Cette histoire commence maintenant un nouveau chapitre, puisque la série T retrouve son ancien numéro d’immatriculation 1900 TU, qui a été attribué par le service de presse, et qu’elle vient s’ajouter à la collection Heritage. Avec les 45 autres voitures de la collection, la série T sera exposée en permanence sur le campus de Bentley à Crewe, en Angleterre, et sera maintenue en état de marche pour pouvoir être conduite en cas de besoin.

La série T de Bentley
En 1958, la conception de la première voiture monocoque de Bentley et Rolls-Royce a commencé, destinée à remplacer les carrosseries carrossées reposant sur un châssis séparé. Le résultat fut la voiture vendue par Bentley sous le nom de T-Series et par Rolls-Royce sous le nom de Silver Shadow.

En 1962, John Blatchley – célèbre pour avoir dessiné la Continental Type R – a achevé un nouveau design extérieur pour une carrosserie monocoque en acier et en aluminium. Le design améliore l’habitabilité de la précédente S3, mais la voiture est désormais plus courte de 7 pouces, plus basse de 5 pouces et plus étroite de 3 pouces et demi.

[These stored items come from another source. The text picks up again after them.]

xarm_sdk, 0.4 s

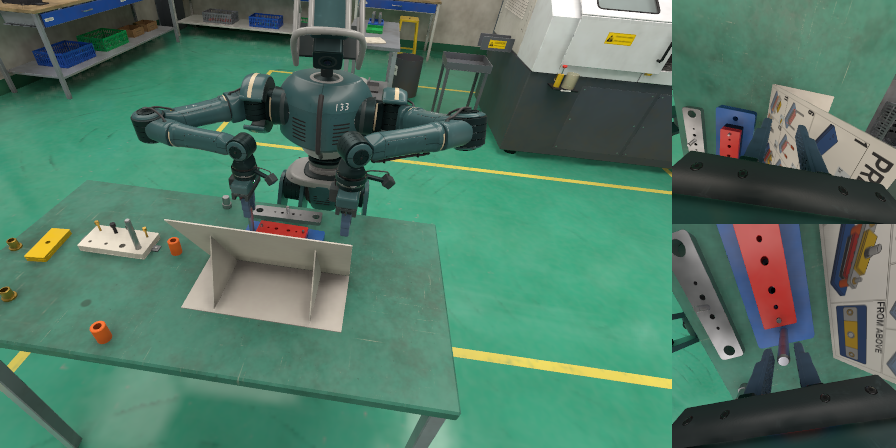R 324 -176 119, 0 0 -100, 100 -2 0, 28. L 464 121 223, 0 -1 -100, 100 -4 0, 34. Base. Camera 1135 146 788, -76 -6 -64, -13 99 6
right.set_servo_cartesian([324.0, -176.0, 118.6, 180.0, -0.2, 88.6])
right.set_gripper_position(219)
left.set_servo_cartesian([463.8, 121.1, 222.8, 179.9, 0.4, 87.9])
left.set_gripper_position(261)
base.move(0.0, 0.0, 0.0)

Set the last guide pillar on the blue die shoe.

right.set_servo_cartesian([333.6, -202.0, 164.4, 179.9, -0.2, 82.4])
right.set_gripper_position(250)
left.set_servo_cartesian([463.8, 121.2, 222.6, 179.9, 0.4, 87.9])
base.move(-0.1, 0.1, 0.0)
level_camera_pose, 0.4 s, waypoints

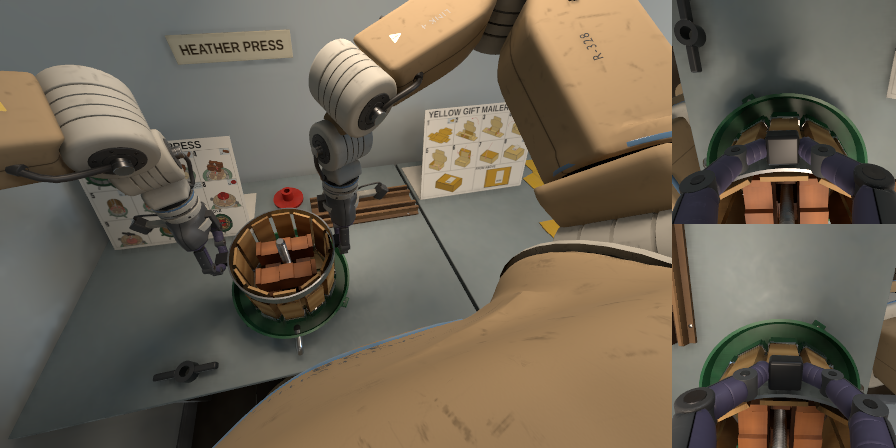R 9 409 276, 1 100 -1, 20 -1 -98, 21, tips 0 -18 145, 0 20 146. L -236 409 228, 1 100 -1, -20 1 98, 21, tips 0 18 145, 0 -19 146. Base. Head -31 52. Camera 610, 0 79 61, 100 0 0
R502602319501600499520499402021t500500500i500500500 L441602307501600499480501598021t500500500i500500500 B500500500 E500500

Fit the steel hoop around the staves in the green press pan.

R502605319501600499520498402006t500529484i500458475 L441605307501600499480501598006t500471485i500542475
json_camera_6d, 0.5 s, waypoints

Utilisant le tout nouveau moteur V8 6,23 litres de 225 ch, sept prototypes ont subi des essais importants, notamment des parcours d’endurance de plus de 100 000 miles. À l’époque, le moteur atteignait le rendement spécifique par poids le plus élevé de toutes les voitures de série au monde, soit 1,2 kg/ch (2,7 lb/ch). Les innovations en matière de conception comprenaient des sous-cadres séparés pour le moteur et la transmission, la suspension, la direction et l’essieu arrière, avec des supports de sous-cadres en caoutchouc « Vibrashock » mis au point pour isoler les bruits de la route et les vibrations.

La Bentley Série T a été saluée comme un exemple clair d’ingénierie révolutionnaire, étant donné qu’il s’agissait de la première Bentley à abandonner la construction d’un châssis séparé, et sa construction relativement légère a permis d’obtenir des performances impressionnantes pour une berline à quatre places en 1965, avec une vitesse maximale de 115 mph et un 0-62 mph réalisé en 10,9 secondes.

1 868 exemplaires de la première génération de la série T ont été produits, avec un prix catalogue hors taxe de 5 425 £ et la majorité étant des berlines standard à quatre portes.